Droits de succession : on grave le vol dans le marbre

L’impôt sur les successions constitue une violation caractérisée des droits de l’homme.

Par Jean-Philippe Feldman.

Les nuages s’accumulent depuis l’année dernière sur les successions. Après France Stratégie, l’OFCE ou encore le Conseil des prélèvements obligatoires, après la note au chef de l’État par trois économistes de gauche au mois de juin dernier, c’est au tour du délégué général de La République en marche d’appeler à une réflexion sur la réforme de l’impôt sur les successions. Il s’agirait de corriger les « inégalités de naissance » dans la transmission du patrimoine.

Certes, Emmanuel Macron a mis le holà en excluant formellement « toute modification des droits de succession sous sa présidence ». Le débat est-il clos pour autant ? En aucun cas. Si le Président a tué dans l’œuf l’aggravation des droits de succession, il a signifié de manière tout aussi claire qu’il entendait graver dans le marbre la réglementation actuelle, aussi imparfaite soit-elle, non seulement durant son mandat actuel mais aussi durant son éventuel second et dernier mandat.

La réforme fiscale selon nos élites

Toute cette affaire qui a agité le microcosme parisien est révélatrice, d’abord de l’état d’esprit de certains membres de nos « élites », ensuite de la manière dont sont abordées en France la réforme ou la révision de la fiscalité.

Sans doute le délégué général de La République en marche a-t-il cru faire montre d’un modernisme achevé en matière de droit de succession. Mais le temps long nous apprend que les conceptions de nos hommes de l’État se distinguent par leur grande continuité.

Sous l’Ancien Régime déjà, les juristes proches du roi de France, influencés par le droit romain, ont tenté de faire accroire que leur maître était le propriétaire des biens de ses sujets. Ainsi que le soulignait Alexis de Tocqueville, la Révolution française marqua paradoxalement une continuité plutôt qu’une rupture. Sous nos républiques successives, le droit de propriété est devenu un octroi de l’État alors que la Déclaration des droits de l’Homme et du Citoyen en faisait un droit consubstantiel à l’homme en 1789.

L’impôt devenu instrument de redistribution

L’impôt n’est plus depuis longtemps la contribution mesurée au fonctionnement des pouvoirs publics, selon l’expression traditionnelle, « il y a des dépenses : il faut les couvrir ». L’impôt s’est transformé à compter des premières décennies de la Troisième République, sous l’influence du solidarisme et du républicanisme : il est devenu un instrument de redistribution des richesses par le truchement d’un interventionnisme tous azimuts de l’État. Celui-ci, dans sa grande largesse, consent à nous laisser une part, de plus en plus réduite, de nos revenus.

Il en est de même en matière de successions. Rappelons au préalable que l’individu ne peut librement choisir ses héritiers et donataires, mais qu’il se trouve contraint par les règles drastiques du Code civil depuis 1804, ce que Tocqueville regrettait. Là encore, l’État consent à laisser à l’individu une part disponible de donation ou d’héritage. Autrement dit, nos revenus et nos propriétés ne nous appartiennent pas vraiment.
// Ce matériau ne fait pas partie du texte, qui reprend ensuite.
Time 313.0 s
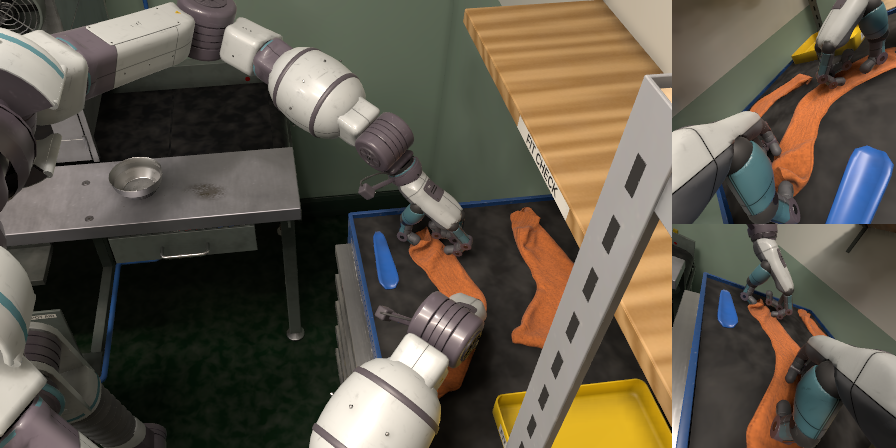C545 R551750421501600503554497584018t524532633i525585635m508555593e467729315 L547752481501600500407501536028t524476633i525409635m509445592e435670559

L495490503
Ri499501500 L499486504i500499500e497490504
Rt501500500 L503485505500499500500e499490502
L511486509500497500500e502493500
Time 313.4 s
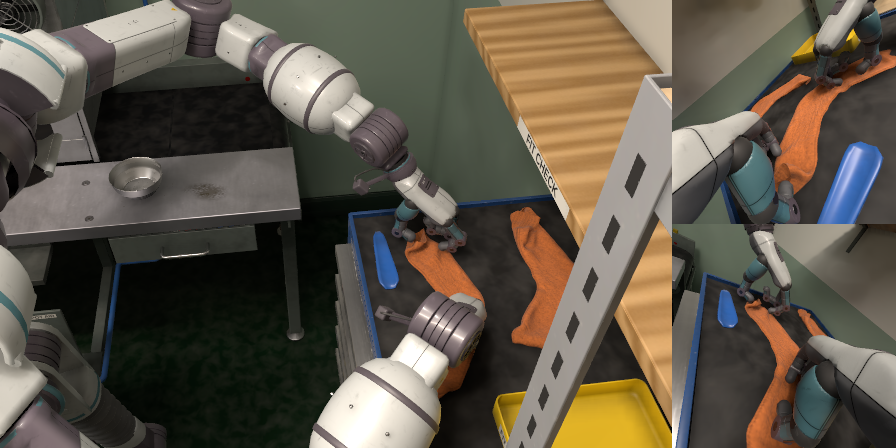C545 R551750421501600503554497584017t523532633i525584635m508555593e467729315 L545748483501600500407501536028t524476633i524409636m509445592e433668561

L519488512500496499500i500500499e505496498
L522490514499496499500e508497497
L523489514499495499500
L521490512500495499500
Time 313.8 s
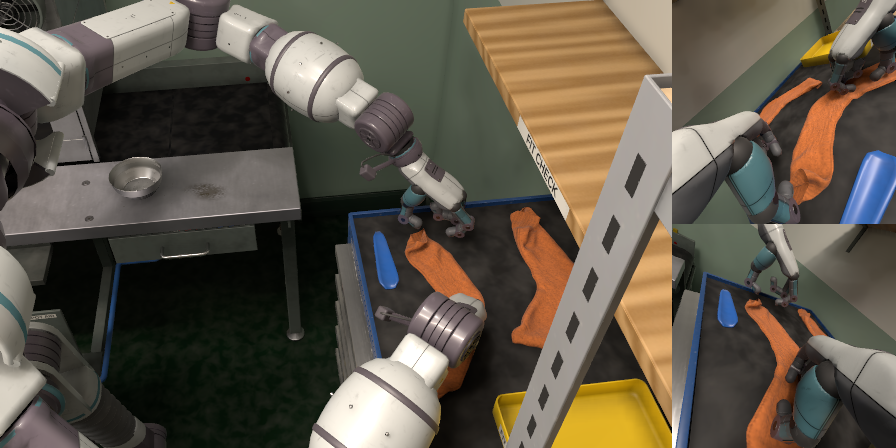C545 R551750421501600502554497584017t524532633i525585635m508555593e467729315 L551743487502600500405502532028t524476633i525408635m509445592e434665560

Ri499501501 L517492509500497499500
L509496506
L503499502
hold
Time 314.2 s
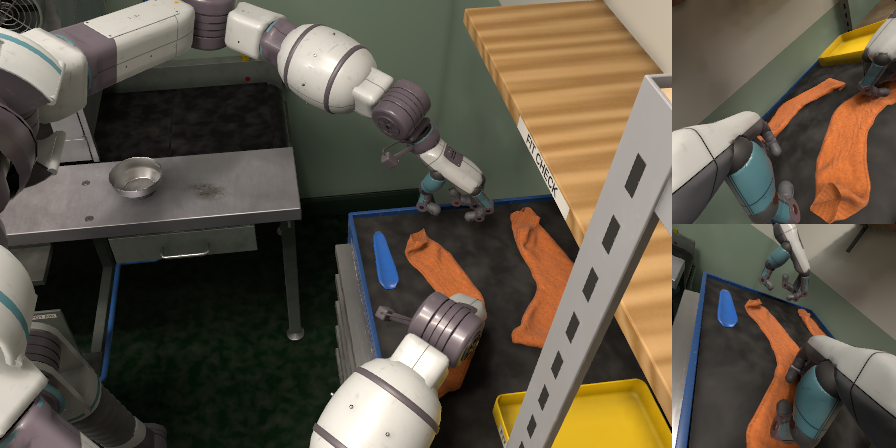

En substance, –et il faut le marteler car ceci n’est presque jamais souligné–, l’impôt sur les successions constitue une violation caractérisée des droits de l’homme. Il représente également une atteinte aux valeurs familiales que notre État-providence s’efforce de détruire petit à petit, car nous ne saurions avoir d’autre famille que notre « État-nounou ».

L’exception fiscale française

Les projets divers et renouvelés de taxation supplémentaire des donations et successions sont d’autant plus inadmissibles que l’« exception française » frappe encore. En effet, notre pays s’enorgueillit déjà d’être le champion du monde des prélèvements obligatoires et des prélèvements sociaux. Il connaît déjà l’un des taux marginaux d’impôt sur les successions en ligne directe le plus élevé, soit 45 %.

Notre pays connaît également un abattement très faible, réduit encore il y a quelques années à 100 000 €, une somme à comparer au plus de 11 M$ d’abattement aux États-Unis. Ajoutons que l’impôt sur les successions a été supprimé par nombre de nos voisins ces dernières années, des pays qui n’étaient pourtant pas versés dans le libéralisme pour la plupart, mais au regard de la concurrence fiscale et de la lutte contre l’exil des classes moyennes supérieures.

La nécessaire réforme de notre fiscalité complexe et confiscatoire mérite une réflexion de fond plutôt qu’un ballon d’essai lancé à l’emporte-pièce pour tester l’opinion publique. Elle mérite mieux que de flatter les bas instincts des Français en faisant une nouvelle fois miroiter, pour des motifs bassement électoraux, une chasse aux « riches ».